Erdős proved that in the equation $A!B!=C!$ if we assume $1< A \leq B$, then for large enough values of $C$, the difference of $B$ and $C$ does not exceed $5 \log \log n$. It is clear that $5 \log \log n$ grows to infinity as $n$ increases. But in fact, this is a very slowly growing function. For instance, the first $n$ for which $5 \log \log n = 50$ has more than $9566$ digits.

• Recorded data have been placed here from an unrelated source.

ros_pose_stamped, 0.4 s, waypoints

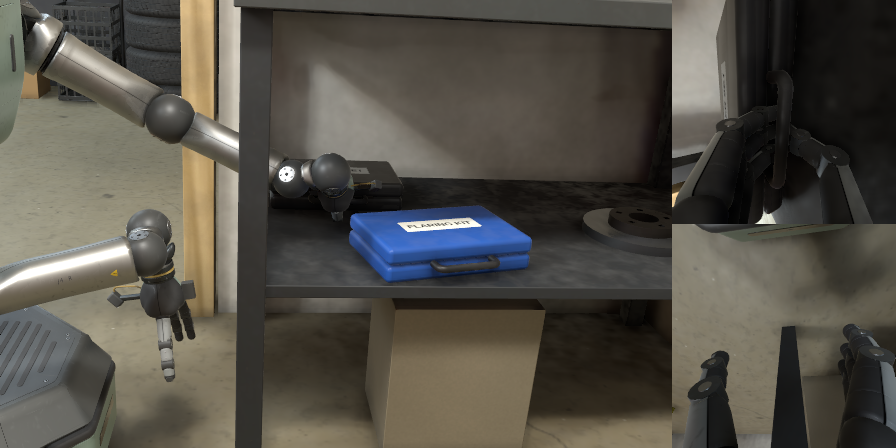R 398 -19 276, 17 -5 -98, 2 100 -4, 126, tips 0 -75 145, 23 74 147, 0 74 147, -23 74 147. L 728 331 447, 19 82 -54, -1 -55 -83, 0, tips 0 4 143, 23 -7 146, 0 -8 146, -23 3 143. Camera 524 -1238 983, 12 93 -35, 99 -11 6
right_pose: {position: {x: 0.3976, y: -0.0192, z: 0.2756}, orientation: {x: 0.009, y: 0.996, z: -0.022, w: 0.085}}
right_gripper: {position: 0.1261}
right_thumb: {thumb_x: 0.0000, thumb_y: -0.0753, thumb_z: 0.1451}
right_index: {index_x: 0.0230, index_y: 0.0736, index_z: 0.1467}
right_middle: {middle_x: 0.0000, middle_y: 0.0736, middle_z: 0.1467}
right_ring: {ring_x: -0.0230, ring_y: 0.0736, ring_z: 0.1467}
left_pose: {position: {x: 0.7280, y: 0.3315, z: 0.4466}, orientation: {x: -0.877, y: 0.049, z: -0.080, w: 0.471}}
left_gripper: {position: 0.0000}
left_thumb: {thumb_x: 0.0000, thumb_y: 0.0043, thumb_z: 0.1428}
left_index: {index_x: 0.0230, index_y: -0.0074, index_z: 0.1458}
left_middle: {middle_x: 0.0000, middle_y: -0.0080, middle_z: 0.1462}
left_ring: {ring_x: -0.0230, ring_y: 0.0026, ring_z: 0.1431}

Caldwell proved (1994) that the only non-trivial solution with $C < 10^6$ is $10!=7!6!$. Florian Luca proved in this paper (2007) that considering the $abc$ hypothesis, we have $C-B=1$ for large enough $n$. Read also a remark (2009) on this paper if you're interested.

Suppose that $P(m)$ denotes the largest prime factor of $m$. Erdős also showed in one of his many papers that the assertion $$ P(n(n+1)) > 4 \log n $$ would imply that the general equation $(1)$ has finitely many non-trivial solutions.

The last paragraph is taken from a recent work of Hajdua, Pappa, and Szakács, who prove proved in this paper (2018) that writing $k=B-A$ for all non-trivial solutions of the equation $A!B!=C!$ different from $(A, B, C) =(6, 7, 10)$, we have $C<5k$. Further, if $k \leq 10^6$, then the only non-trivial solution is given by $(A, B, C) =(6, 7, 10)$. I presented their paper in our MathSciNet seminar at UBC and you can find the slides here.

More references:

  1. Discussion on ArtofProblemSolving
  2. Luca, Florian. "The Diophantine equation $P (x)= n!$ and a result of M. Overholt." Glasnik matematički 37.2 (2002): 269-273.
  3. Berend, Daniel, and Jørgen Harmse. "On polynomial-factorial diophantine equations." Transactions of the American Mathematical Society 358.4 (2006): 1741-1779.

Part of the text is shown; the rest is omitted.